Phrynobatrachus africanus
- Conservation status: Least Concern (IUCN 3.1)

Scientific classification
- Kingdom: Animalia
- Phylum: Chordata
- Class: Amphibia
- Order: Anura
- Family: Phrynobatrachidae
- Genus: Phrynobatrachus
- Species: P. africanus
- Binomial name: Phrynobatrachus africanus (Hallowell, 1858)
- Synonyms: Heteroglossa africana Hallowell, 1858 "1857" ; Arthroleptis africana (Hallowell, 1858) ; Arthroleptis gabonensis Mocquard, 1897 ; Arthroleptis verrucosus Werner, 1898 ; Phrynobatrachus latirostris Boulenger, 1900 ; Dimorphognathus africanus (Hallowell, 1858) ;

= Phrynobatrachus africanus =

- Authority: (Hallowell, 1858)
- Conservation status: LC

Species of amphibian

Phrynobatrachus africanus (common name: African swamp frog) is a species of frog in the family Phrynobatrachidae.
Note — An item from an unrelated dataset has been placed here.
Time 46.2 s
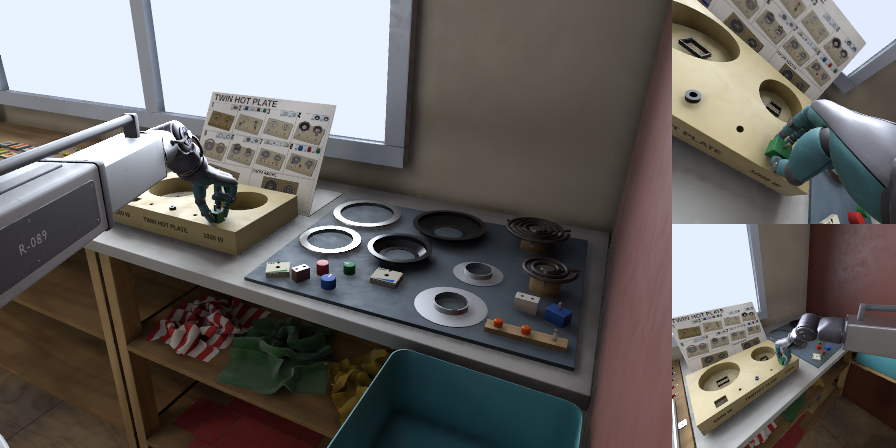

It is found in Cameroon, Gabon, Equatorial Guinea (including Bioko), southwestern Central African Republic, western Republic of the Congo, and north-central Democratic Republic of the Congo. Its range might extend into Nigeria. The IUCN SSC Amphibian Specialist Group, however, considers the limits of its range unknown and does not include the Democratic Republic of the Congo in the range.

==Description==
Adults grow to about 30 mm in snout–vent length. The overall appearance is moderately slender. The tympanum is distinct. The finger and toe tips bear small discs. The fingers have no webbing whereas the toes are moderately webbed. The dorsum is brown or greyish. There is dark brown blotching which becomes apparent under magnification. A dark triangular spot may be present between the eyes. Glandular folds have slightly darker edges. There are several chocolate colored spots or vertical bars on the upper jaws; males have brown lower lips with a series of small white spots. The hind limbs have bark brown (approaching a black) barring. The anal region is blackish, edged with whitish above. The ventral side is white, with brown spotting in the breast. Throat is dark grey in males but spotted with brown in females.

==Habitat and conservation==
Phrynobatrachus africanus occurs in lowland swampy forests. It can survive in somewhat degraded forests, but not in open habitats outside forest. Males call from cavities and holes near streams. Breeding takes place in pools with standing water along streams.

It is a very common species. It can be negatively affected by loss of its forest habitat caused by logging, agricultural encroachment, and human settlements. It occurs in several protected areas.